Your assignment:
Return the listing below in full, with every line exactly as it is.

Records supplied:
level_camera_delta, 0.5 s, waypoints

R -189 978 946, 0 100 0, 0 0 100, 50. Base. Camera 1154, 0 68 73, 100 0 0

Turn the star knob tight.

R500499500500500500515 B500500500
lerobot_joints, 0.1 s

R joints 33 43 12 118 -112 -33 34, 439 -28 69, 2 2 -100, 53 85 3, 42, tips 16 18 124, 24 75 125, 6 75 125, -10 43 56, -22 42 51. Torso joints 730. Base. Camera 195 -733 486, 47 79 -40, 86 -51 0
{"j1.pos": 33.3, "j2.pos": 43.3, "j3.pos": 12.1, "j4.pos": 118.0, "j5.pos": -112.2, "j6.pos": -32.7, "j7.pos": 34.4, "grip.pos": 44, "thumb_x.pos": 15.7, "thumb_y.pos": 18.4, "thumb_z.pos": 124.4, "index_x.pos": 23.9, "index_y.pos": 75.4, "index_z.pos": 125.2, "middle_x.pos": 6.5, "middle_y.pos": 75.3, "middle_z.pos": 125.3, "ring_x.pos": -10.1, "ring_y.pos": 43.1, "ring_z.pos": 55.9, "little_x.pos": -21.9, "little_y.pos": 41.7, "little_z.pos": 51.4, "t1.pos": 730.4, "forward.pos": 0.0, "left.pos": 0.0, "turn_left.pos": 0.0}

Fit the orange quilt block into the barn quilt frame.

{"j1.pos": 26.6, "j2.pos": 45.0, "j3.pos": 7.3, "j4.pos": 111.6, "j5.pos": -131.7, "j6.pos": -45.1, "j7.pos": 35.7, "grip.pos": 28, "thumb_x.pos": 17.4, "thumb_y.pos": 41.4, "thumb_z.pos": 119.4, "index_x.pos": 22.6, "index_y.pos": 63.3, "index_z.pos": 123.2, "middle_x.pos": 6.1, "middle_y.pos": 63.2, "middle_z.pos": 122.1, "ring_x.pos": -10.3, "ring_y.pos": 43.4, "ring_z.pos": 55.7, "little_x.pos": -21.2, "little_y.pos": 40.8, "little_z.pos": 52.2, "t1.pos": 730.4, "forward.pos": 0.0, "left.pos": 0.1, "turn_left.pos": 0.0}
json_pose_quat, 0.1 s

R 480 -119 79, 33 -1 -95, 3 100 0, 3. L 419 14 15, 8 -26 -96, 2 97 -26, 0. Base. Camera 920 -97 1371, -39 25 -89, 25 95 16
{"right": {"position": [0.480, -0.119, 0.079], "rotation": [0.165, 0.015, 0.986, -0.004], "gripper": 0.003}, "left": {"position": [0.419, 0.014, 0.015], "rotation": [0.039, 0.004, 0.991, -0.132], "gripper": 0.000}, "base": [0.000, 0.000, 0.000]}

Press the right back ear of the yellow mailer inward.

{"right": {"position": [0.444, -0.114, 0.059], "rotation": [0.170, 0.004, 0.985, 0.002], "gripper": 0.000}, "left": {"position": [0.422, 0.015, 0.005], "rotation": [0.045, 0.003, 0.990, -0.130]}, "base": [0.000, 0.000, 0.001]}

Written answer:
level_camera_delta, 0.5 s, waypoints

R -189 978 946, 0 100 0, 0 0 100, 50. Base. Camera 1154, 0 68 73, 100 0 0

Turn the star knob tight.

R500499500500500500515 B500500500
lerobot_joints, 0.1 s

R joints 33 43 12 118 -112 -33 34, 439 -28 69, 2 2 -100, 53 85 3, 42, tips 16 18 124, 24 75 125, 6 75 125, -10 43 56, -22 42 51. Torso joints 730. Base. Camera 195 -733 486, 47 79 -40, 86 -51 0
{"j1.pos": 33.3, "j2.pos": 43.3, "j3.pos": 12.1, "j4.pos": 118.0, "j5.pos": -112.2, "j6.pos": -32.7, "j7.pos": 34.4, "grip.pos": 44, "thumb_x.pos": 15.7, "thumb_y.pos": 18.4, "thumb_z.pos": 124.4, "index_x.pos": 23.9, "index_y.pos": 75.4, "index_z.pos": 125.2, "middle_x.pos": 6.5, "middle_y.pos": 75.3, "middle_z.pos": 125.3, "ring_x.pos": -10.1, "ring_y.pos": 43.1, "ring_z.pos": 55.9, "little_x.pos": -21.9, "little_y.pos": 41.7, "little_z.pos": 51.4, "t1.pos": 730.4, "forward.pos": 0.0, "left.pos": 0.0, "turn_left.pos": 0.0}

Fit the orange quilt block into the barn quilt frame.

{"j1.pos": 26.6, "j2.pos": 45.0, "j3.pos": 7.3, "j4.pos": 111.6, "j5.pos": -131.7, "j6.pos": -45.1, "j7.pos": 35.7, "grip.pos": 28, "thumb_x.pos": 17.4, "thumb_y.pos": 41.4, "thumb_z.pos": 119.4, "index_x.pos": 22.6, "index_y.pos": 63.3, "index_z.pos": 123.2, "middle_x.pos": 6.1, "middle_y.pos": 63.2, "middle_z.pos": 122.1, "ring_x.pos": -10.3, "ring_y.pos": 43.4, "ring_z.pos": 55.7, "little_x.pos": -21.2, "little_y.pos": 40.8, "little_z.pos": 52.2, "t1.pos": 730.4, "forward.pos": 0.0, "left.pos": 0.1, "turn_left.pos": 0.0}
json_pose_quat, 0.1 s

R 480 -119 79, 33 -1 -95, 3 100 0, 3. L 419 14 15, 8 -26 -96, 2 97 -26, 0. Base. Camera 920 -97 1371, -39 25 -89, 25 95 16
{"right": {"position": [0.480, -0.119, 0.079], "rotation": [0.165, 0.015, 0.986, -0.004], "gripper": 0.003}, "left": {"position": [0.419, 0.014, 0.015], "rotation": [0.039, 0.004, 0.991, -0.132], "gripper": 0.000}, "base": [0.000, 0.000, 0.000]}

Press the right back ear of the yellow mailer inward.

{"right": {"position": [0.444, -0.114, 0.059], "rotation": [0.170, 0.004, 0.985, 0.002], "gripper": 0.000}, "left": {"position": [0.422, 0.015, 0.005], "rotation": [0.045, 0.003, 0.990, -0.130]}, "base": [0.000, 0.000, 0.001]}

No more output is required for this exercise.